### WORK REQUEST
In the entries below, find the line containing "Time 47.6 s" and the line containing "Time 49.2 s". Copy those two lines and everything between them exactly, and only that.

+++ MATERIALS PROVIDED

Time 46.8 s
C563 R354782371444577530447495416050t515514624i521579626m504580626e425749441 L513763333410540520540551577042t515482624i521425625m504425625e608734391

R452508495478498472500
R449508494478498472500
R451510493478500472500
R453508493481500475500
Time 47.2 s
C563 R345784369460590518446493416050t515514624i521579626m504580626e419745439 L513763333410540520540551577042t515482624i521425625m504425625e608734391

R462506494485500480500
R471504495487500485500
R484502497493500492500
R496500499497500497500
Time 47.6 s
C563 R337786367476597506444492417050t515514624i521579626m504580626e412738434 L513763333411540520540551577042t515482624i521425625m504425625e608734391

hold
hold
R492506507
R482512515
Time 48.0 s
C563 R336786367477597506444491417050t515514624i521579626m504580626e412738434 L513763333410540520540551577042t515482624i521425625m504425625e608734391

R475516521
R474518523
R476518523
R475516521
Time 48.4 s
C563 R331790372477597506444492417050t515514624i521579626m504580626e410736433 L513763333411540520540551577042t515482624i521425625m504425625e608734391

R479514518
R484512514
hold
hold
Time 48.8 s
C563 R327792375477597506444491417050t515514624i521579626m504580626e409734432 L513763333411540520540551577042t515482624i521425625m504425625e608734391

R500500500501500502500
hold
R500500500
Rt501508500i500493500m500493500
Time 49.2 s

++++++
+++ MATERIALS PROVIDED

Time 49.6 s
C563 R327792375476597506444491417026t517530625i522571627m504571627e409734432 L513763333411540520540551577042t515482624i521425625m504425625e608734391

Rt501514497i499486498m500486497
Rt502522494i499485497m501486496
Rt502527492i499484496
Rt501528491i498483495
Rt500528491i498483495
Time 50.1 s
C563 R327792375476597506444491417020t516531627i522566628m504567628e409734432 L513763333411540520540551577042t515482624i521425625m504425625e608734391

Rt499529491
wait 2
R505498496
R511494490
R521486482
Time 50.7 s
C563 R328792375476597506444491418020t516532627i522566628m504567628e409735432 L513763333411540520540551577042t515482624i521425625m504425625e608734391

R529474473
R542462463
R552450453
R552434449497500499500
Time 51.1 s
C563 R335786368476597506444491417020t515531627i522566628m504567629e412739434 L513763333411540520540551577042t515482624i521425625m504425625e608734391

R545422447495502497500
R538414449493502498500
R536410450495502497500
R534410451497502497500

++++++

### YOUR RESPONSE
Time 47.6 s
C563 R337786367476597506444492417050t515514624i521579626m504580626e412738434 L513763333411540520540551577042t515482624i521425625m504425625e608734391

hold
hold
R492506507
R482512515
Time 48.0 s
C563 R336786367477597506444491417050t515514624i521579626m504580626e412738434 L513763333410540520540551577042t515482624i521425625m504425625e608734391

R475516521
R474518523
R476518523
R475516521
Time 48.4 s
C563 R331790372477597506444492417050t515514624i521579626m504580626e410736433 L513763333411540520540551577042t515482624i521425625m504425625e608734391

R479514518
R484512514
hold
hold
Time 48.8 s
C563 R327792375477597506444491417050t515514624i521579626m504580626e409734432 L513763333411540520540551577042t515482624i521425625m504425625e608734391

R500500500501500502500
hold
R500500500
Rt501508500i500493500m500493500
Time 49.2 s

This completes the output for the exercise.